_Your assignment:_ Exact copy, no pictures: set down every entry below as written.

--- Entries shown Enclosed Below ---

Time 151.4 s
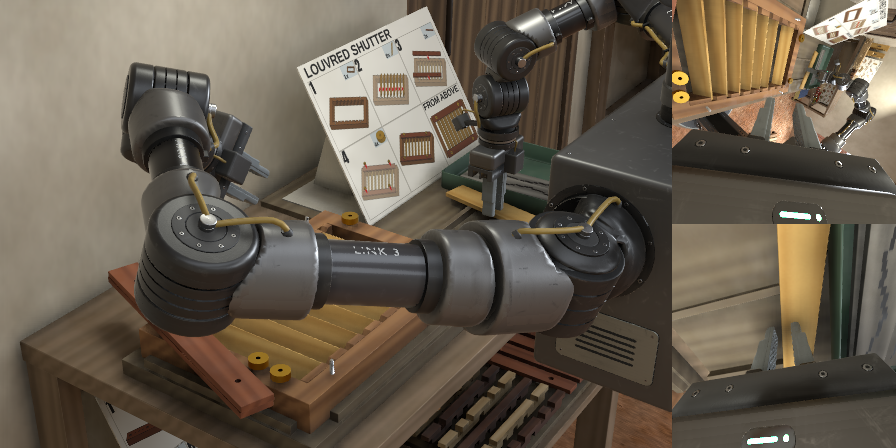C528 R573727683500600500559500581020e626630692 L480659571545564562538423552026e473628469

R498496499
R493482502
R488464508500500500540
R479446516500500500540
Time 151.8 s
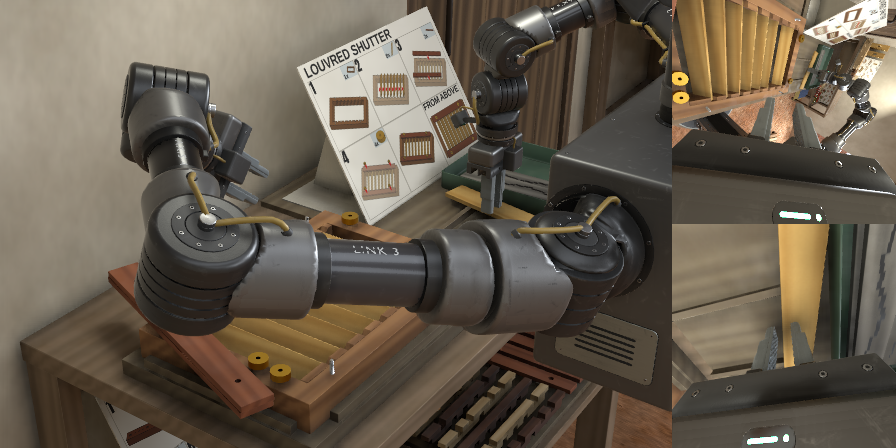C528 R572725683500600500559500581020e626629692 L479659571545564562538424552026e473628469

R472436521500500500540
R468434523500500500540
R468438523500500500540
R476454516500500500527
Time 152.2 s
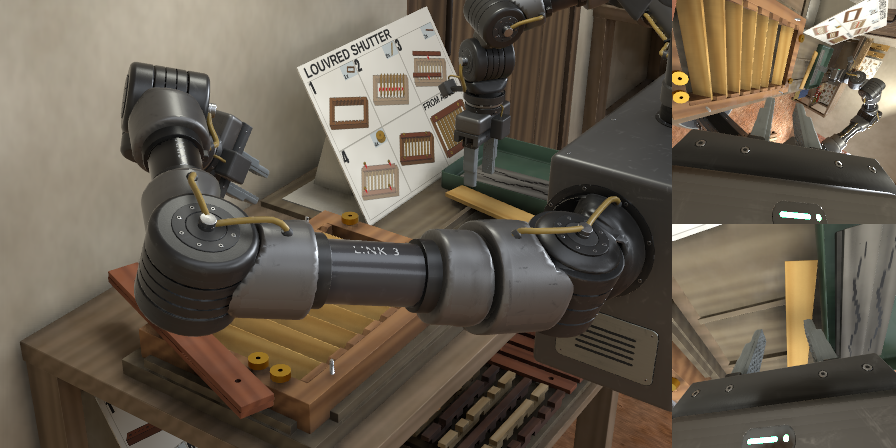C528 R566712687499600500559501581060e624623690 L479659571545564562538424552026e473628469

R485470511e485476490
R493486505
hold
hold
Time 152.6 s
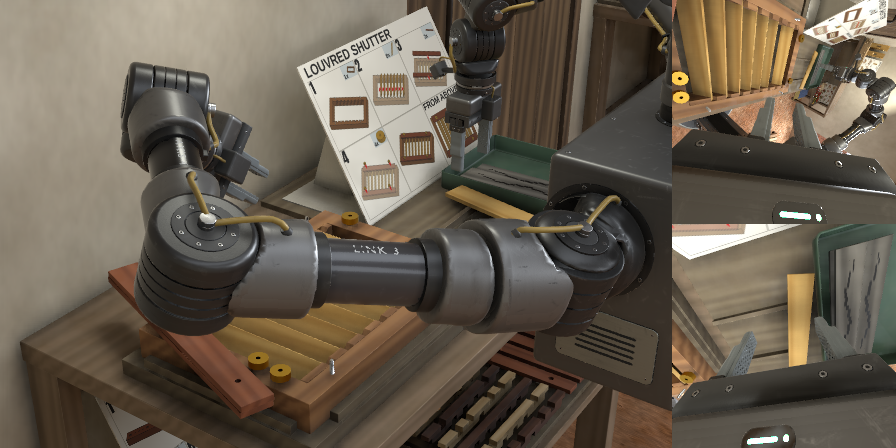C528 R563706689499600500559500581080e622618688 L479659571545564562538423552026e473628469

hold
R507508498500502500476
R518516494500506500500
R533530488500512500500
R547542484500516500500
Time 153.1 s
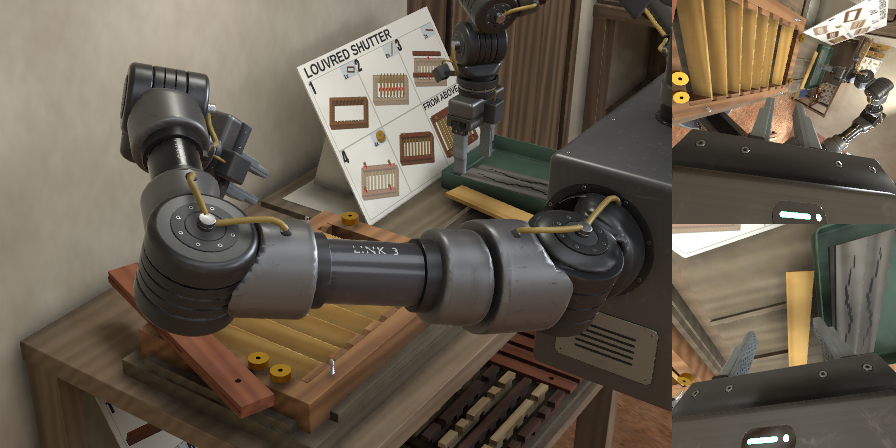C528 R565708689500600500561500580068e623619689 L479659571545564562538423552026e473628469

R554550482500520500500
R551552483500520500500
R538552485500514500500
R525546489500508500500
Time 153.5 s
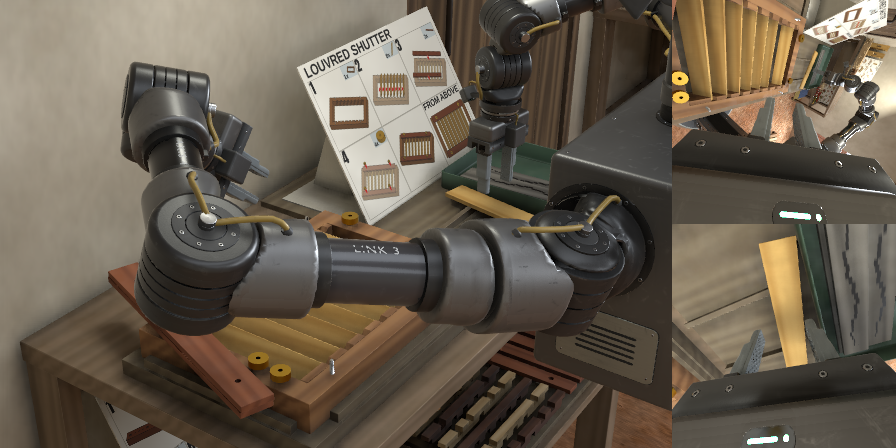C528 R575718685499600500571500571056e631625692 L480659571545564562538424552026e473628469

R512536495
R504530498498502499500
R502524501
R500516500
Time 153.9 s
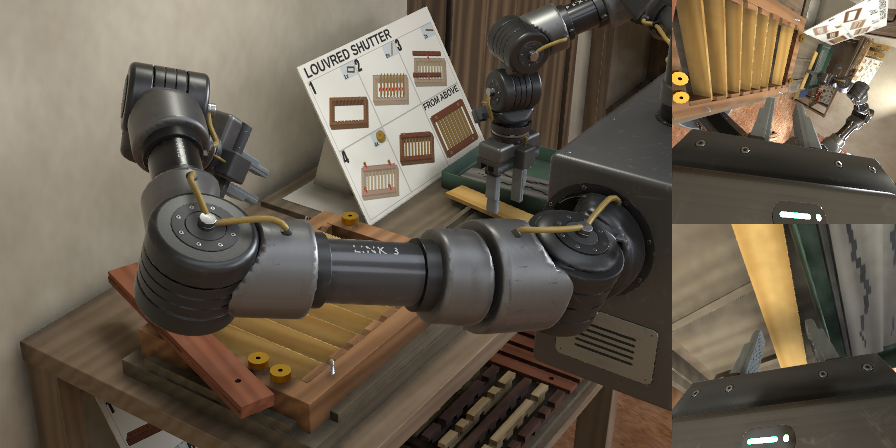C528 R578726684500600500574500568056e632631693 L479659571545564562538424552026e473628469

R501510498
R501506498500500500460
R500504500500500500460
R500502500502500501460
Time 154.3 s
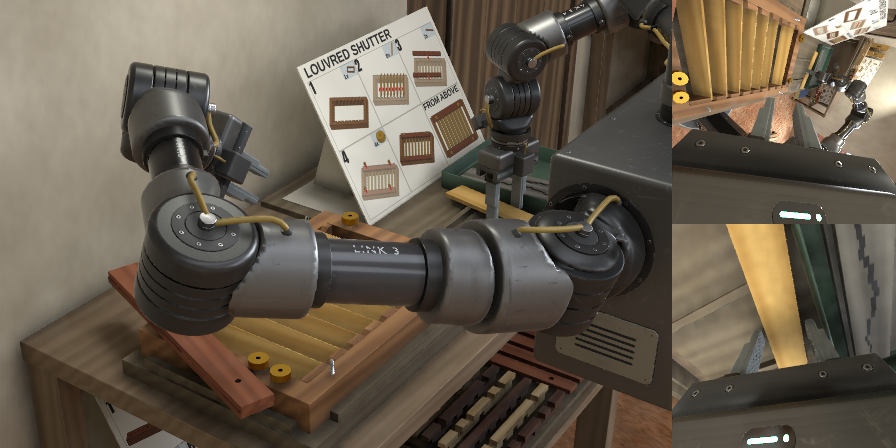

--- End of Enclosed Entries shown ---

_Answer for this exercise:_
Time 151.4 s
C528 R573727683500600500559500581020e626630692 L480659571545564562538423552026e473628469

R498496499
R493482502
R488464508500500500540
R479446516500500500540
Time 151.8 s
C528 R572725683500600500559500581020e626629692 L479659571545564562538424552026e473628469

R472436521500500500540
R468434523500500500540
R468438523500500500540
R476454516500500500527
Time 152.2 s
C528 R566712687499600500559501581060e624623690 L479659571545564562538424552026e473628469

R485470511e485476490
R493486505
hold
hold
Time 152.6 s
C528 R563706689499600500559500581080e622618688 L479659571545564562538423552026e473628469

hold
R507508498500502500476
R518516494500506500500
R533530488500512500500
R547542484500516500500
Time 153.1 s
C528 R565708689500600500561500580068e623619689 L479659571545564562538423552026e473628469

R554550482500520500500
R551552483500520500500
R538552485500514500500
R525546489500508500500
Time 153.5 s
C528 R575718685499600500571500571056e631625692 L480659571545564562538424552026e473628469

R512536495
R504530498498502499500
R502524501
R500516500
Time 153.9 s
C528 R578726684500600500574500568056e632631693 L479659571545564562538424552026e473628469

R501510498
R501506498500500500460
R500504500500500500460
R500502500502500501460
Time 154.3 s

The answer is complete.